This Week in Sustainability News – 22.07
This past week was filled with interesting sustainability and climate news, we’ve summarised the top stories below.
The super-rich using private jets for 10-minute flights – showing disregard for climate change
Outrage has been growing on social media as users discover the flying habits of the elite.
Kylie Jenner, at the centre of the outrage, was found to have taken a 17-minute flight, resulting in almost one tonne of carbon dioxide emissions. This means, in just 17 minutes, Jenner was able to emit almost the same amount of carbon that the average person (globally) emits over three months.
Globally, private aircraft are responsible for 33 million tonnes of greenhouse gas emissions per year. Because they carry so few people compared with commercial aircraft, they are up to 14 times worse for the environment.
Experts have argued that the alternatives to private jets are abundant and that not wanting to travel with “the hoi polloi” is not an excuse for excessive pollution.
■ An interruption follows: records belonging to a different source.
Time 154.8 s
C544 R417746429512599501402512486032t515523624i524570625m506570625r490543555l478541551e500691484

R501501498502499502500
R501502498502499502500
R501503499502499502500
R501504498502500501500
Carbon captured overestimated by up to 30%
Researchers have compared estimates of captured and stored carbon against official reports, finding that official reports tend to overestimate the quantities of carbon by up to 30%.
It was calculated that 197 million tonnes of carbon have been captured and stored since 1996, which the researchers emphasise is a significant achievement in climate change mitigation.
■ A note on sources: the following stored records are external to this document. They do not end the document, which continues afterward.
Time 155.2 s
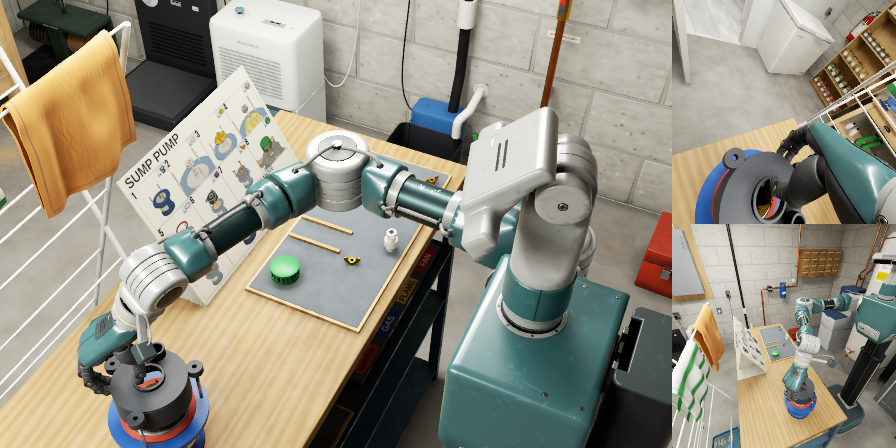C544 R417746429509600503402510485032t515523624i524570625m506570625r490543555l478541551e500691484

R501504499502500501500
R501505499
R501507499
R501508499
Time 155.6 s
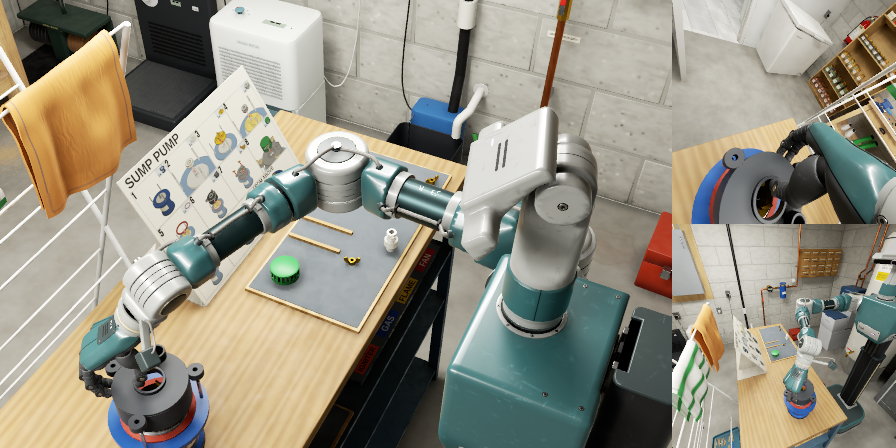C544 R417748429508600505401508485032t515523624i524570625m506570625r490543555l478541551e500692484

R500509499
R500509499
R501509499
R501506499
However, the study’s authors stress that the lack of consistency in reporting frameworks must be resolved to ensure reports do not continue to provide an inaccurate representation of how carbon capture technology is mitigating climate change.
Lead author, Yuting Zhang, stated that: "policymakers should embrace a centralised reporting database that includes rates of carbon capture, transport, and storage, including quality assurance measures like independent auditing."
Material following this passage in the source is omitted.